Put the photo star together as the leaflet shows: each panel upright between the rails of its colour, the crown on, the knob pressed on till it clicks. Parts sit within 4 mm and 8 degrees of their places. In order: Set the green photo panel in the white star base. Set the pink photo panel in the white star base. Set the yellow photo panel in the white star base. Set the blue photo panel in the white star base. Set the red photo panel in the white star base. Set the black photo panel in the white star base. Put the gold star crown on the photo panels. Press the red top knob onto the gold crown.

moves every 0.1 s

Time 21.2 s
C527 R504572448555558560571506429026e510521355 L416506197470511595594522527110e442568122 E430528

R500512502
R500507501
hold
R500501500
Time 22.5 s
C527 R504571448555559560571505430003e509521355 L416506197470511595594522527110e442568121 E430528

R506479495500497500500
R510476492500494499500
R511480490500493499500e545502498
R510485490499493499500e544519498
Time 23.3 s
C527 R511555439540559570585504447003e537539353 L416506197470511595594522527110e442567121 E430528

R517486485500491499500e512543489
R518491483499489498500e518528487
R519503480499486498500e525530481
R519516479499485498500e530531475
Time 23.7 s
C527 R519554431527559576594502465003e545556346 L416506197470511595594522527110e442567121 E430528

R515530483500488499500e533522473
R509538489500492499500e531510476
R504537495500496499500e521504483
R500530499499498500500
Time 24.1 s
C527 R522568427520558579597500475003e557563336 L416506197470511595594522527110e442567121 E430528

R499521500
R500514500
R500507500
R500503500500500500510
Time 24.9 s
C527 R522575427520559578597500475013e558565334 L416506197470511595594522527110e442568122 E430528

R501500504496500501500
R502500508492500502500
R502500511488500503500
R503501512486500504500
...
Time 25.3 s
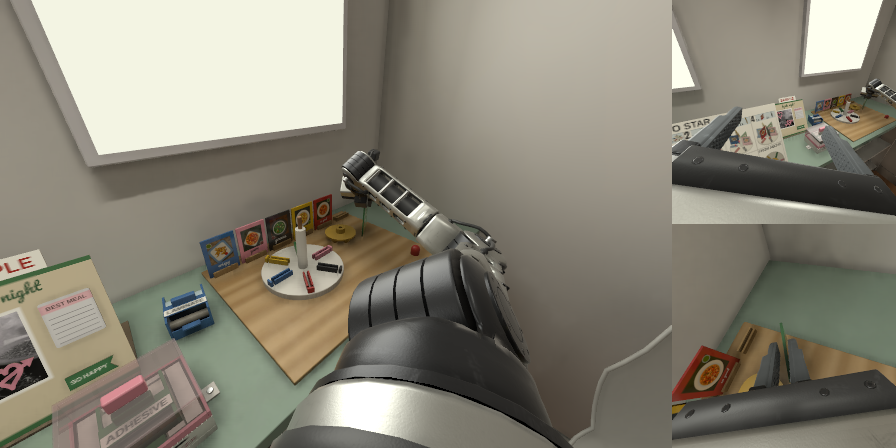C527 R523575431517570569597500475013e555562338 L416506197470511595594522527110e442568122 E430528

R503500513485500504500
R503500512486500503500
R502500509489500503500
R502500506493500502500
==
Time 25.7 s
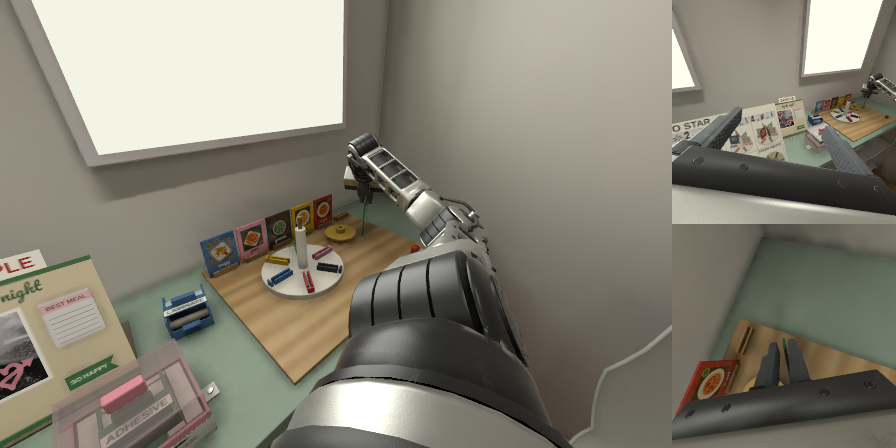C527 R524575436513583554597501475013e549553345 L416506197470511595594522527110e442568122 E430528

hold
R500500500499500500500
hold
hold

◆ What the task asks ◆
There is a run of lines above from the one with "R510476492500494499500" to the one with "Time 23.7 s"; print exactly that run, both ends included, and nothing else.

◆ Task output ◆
R510476492500494499500
R511480490500493499500e545502498
R510485490499493499500e544519498
Time 23.3 s
C527 R511555439540559570585504447003e537539353 L416506197470511595594522527110e442567121 E430528

R517486485500491499500e512543489
R518491483499489498500e518528487
R519503480499486498500e525530481
R519516479499485498500e530531475
Time 23.7 s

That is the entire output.